I just timed how long it took a skein of Treewool yarn to dry, and it is about 26 hours.
That is a very reasonable drying time.
Water Management
I hurt myself recently and am not allowed to carry my large dye pots from the sink anymore. This means that I need to fill the pot without putting it in the sink. I tried using smaller pots to ferry the water over. It was a pain because I constantly had to watch the smaller pots, and take multiple trips. This isn’t exactly helping me heal, so what am I to do? Recall that in my video about Speed the Bump I used a siphon? It’s still around, and long enough to reach from the sink to my burners! It’s not as fast as the sink, but there is no toting water, and it’s pretty easy to set up. There is also a drain that I can siphon the used dye water out to. This does make it no longer food safe, and I am hesitant to do that to my poor tube unless I must. Thankfully the burners are not far from the drain, so I can make it work.
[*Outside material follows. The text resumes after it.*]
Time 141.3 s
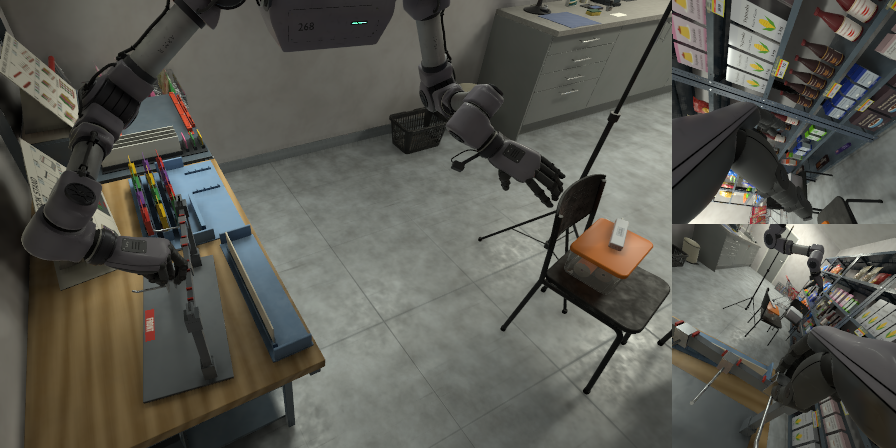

This also encourages me to use successive dye baths in the same volume of water. Everything is a shade of green right now, so going from pale grey-blue to deep greens is not a problem.
Dye Troubles
I recently wrote about how black dye is not great at best, and we do have the ability to grow black wool. I stand by that.
Turquoise dye is also a pain in the tuckus, one that I am recalling now that two of the three green dyes I am using are turquoise blends. I have experienced a bit of tricky encounters with turquoise while trying to create a nice holiday green shade. In my past I have increased the heat and added more acid, which usually works at the risk of felting. The trouble is that if I just give up on bonding the turquoise dye to the fibre, then it goes down the drain. I don’t want to do that.
I recently switched back from vinegar to citric acid. When dying with acid dyes one teaspoon (1 tsp) of Citric acid is used to dye one pound (1 lb) of fibre. While considering my problem I realized that I don’t know what one teaspoon of citric acid weighed. I know that a pound (1 lb) is 454 grams. It turns out that a teaspoon of citric acid is about 5.33 grams. It’s also a lot more volume than I expected. I always use my spreadsheet to calculate how much vinegar I needed, and now am able to calculate how much citric acid each dye bath needed.
It turns out that I may have been stingy over the amount of citric acid that I had been using.
Spreadsheets
My gods do I love spreadsheets. I used to spend hours at school running the maths for dye pots and recording my process. This is good during my education because it hard-wires the formulas and process into your head. Afterwards I had started using spreadsheets to run my calculations and document my process. There is something to be said for hand written notes, primarily that my mind retains them better. A nice spreadsheet document can document my work and easily allow me to compare old and new dye combinations.
I recently added a citric acid calculation alongside my vinegar calculation, although I only use one.
What have you been doing in your practice to improve your efficiency and lower the strain on your body? Do any of these strategies work for you?